Association Between Vitamin D and Resistin in Postmenopausal Females With Altered Bone Health

Sundus Tariq 1,2,*,, Saba Tariq 3,4,, Saba Khaliq 2,, Mukhtiar Baig 5,, Manal Abdulaziz Murad 6, Khalid Parvez Lone 7,
PMCID: PMC7844394  PMID: 33519717

Abstract

Background

Resistin is a relatively novel adipokine that has a role in bone remodeling and may regulate bone mineral density (BMD). Vitamin D and adipokines have a dynamic role in the body’s various metabolic processes, including bone metabolism, and may alter bone metabolism in relation to each other. This study aimed to investigate the association between vitamin D and serum resistin levels in postmenopausal non-osteoporotic and osteoporotic females.

Methods

This correlational analytical study was conducted on 161 postmenopausal females, divided into two groups, non-osteoporotic and osteoporotic, between 50–70 years. Bone mineral density (BMD) was assessed by dual-energy X-ray absorptiometry (DXA) scan. Serum resistin and vitamin D levels were analyzed by enzyme-linked immunosorbent assay (ELISA) method. Serum calcium, phosphate, and alkaline phosphatase with spectrophotometry. A correlation was checked using spearman’s rho correlation coefficient, and multivariate stepwise regression analysis was used to predict serum resistin levels.

Results

Postmenopausal females (n=161) having sufficient, insufficient and deficient levels of vitamin D were 87 (54.0%), 64 (39.8%), and 10 (6.2%), respectively. Lumbar spine BMD (p < 0.001), total hip BMD (p < 0.001), and serum resistin levels (p < 0.001) were significantly different between the two groups. There was a significant negative correlation between serum resistin and vitamin D in postmenopausal females (rho = -0.182, p = 0.021) and osteoporotic group (rho = -0.253, p = 0.019) but non-significant in non-osteoporotic group (rho = -0.077, p = 0.509). Serum vitamin D was found to be independent predictor of serum resistin levels, accounting for only 3% variance.

Conclusion

Serum vitamin D levels were low while serum resistin levels were high in postmenopausal osteoporotic females and vitamin D is a negative predictor of serum resistin levels.

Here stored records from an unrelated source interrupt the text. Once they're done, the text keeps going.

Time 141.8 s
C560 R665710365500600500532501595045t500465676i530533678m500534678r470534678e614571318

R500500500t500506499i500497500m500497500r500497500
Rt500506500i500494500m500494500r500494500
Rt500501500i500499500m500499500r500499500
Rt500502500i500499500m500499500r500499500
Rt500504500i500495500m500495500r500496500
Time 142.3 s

Keywords: resistin, vitamin D, osteoporosis, bone health, postmenopausal women

Introduction

Osteoporosis is one of the major epidemics of the 21st century and has affected more than 200 million women globally (1). It is a skeletal disease affecting bone strength, quality and increases fracture risk. Primary osteoporosis that occurs in the postmenopausal group is referred to as a metabolic disorder of bone, caused by a disparity and contrast between the functions of osteoclast (bone-resorbing cells) and osteoblast (bone-forming cells) (2). It is a multifactorial disease and has been linked to vitamin D deficiency and changes in serum levels of various adipokines. Optimal vitamin D levels, calcium, and other nutrients are essential to maintain proper bone health (3).

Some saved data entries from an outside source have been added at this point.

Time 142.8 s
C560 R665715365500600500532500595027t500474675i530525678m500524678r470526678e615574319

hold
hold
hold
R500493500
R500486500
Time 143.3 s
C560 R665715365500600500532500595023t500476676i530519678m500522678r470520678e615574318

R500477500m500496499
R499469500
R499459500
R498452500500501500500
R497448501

Vitamin D deficiency is quite prevalent, especially in postmenopausal women, and worldwide almost one billion people are suffering from vitamin D insufficiency or deficiency (4). The inability to activate vitamin D with advancing age might cause insufficient levels in postmenopausal women (5).

Vitamin D is stored and metabolized in adipose tissue (6), releasing special chemical messengers called adipokines. These adipokines like leptin, resistin, and adipsin, regulate the body’s metabolic processes, including bone metabolism. The adipokine, resistin, is not only expressed in the adipocytes but many other cells of the body as well, including monocytes and bone marrow cells (7). Serum resistin is believed to negatively affect bone metabolism by increasing osteoclastogenic activity and is determined to be the independent predictor of low bone mineral density (BMD) (8). The increase in osteoclastic activity by high serum resistin levels is attributed to its proinflammatory role by increasing the release of several proinflammatory cytokines (9). At the same time, vitamin D is well known for its role in reducing or regulating proinflammatory cytokines (10). Thus, there may be an association between vitamin D and serum resistin levels that may further lead to osteoporosis development or progression, especially in postmenopausal females. This study has been designed to evaluate vitamin D’s association with serum resistin levels in postmenopausal non-osteoporotic and osteoporotic females.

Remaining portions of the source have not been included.